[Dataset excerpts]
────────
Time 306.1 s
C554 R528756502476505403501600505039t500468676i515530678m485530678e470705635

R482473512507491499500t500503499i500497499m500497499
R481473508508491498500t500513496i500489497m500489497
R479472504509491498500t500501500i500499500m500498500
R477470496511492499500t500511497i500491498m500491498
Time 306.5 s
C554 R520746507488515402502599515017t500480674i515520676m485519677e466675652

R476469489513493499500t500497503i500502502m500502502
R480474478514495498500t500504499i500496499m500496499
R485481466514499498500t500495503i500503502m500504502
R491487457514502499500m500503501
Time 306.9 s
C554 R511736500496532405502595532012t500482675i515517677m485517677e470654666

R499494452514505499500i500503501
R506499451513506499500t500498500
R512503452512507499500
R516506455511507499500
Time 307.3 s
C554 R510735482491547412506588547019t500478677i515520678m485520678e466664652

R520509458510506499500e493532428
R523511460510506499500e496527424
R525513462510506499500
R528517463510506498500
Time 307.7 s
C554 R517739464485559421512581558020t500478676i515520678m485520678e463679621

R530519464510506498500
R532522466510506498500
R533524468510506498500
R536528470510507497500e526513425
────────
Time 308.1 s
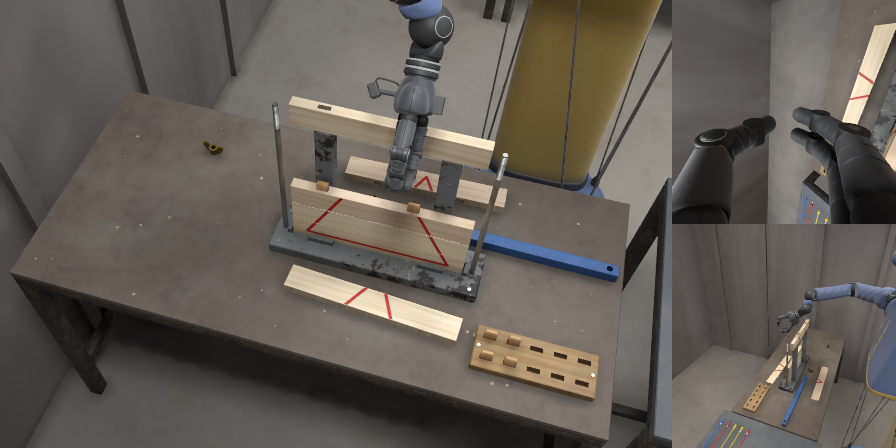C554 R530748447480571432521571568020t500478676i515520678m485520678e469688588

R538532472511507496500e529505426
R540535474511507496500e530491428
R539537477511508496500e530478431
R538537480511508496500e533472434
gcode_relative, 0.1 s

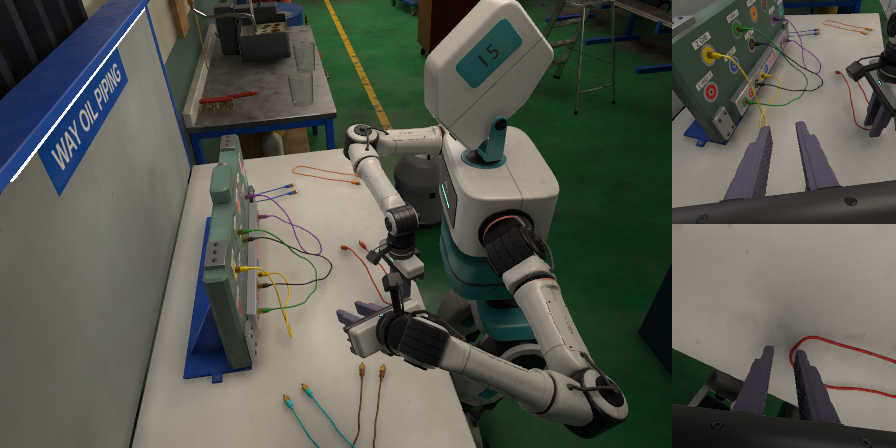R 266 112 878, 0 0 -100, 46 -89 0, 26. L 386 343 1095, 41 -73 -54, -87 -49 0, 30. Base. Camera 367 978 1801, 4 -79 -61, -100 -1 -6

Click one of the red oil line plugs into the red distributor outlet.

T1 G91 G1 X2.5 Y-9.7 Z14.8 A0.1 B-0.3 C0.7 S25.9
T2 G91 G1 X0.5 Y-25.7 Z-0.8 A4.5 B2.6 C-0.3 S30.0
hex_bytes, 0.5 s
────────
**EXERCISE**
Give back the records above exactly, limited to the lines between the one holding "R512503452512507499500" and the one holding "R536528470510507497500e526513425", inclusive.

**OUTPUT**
R512503452512507499500
R516506455511507499500
Time 307.3 s
C554 R510735482491547412506588547019t500478677i515520678m485520678e466664652

R520509458510506499500e493532428
R523511460510506499500e496527424
R525513462510506499500
R528517463510506498500
Time 307.7 s
C554 R517739464485559421512581558020t500478676i515520678m485520678e463679621

R530519464510506498500
R532522466510506498500
R533524468510506498500
R536528470510507497500e526513425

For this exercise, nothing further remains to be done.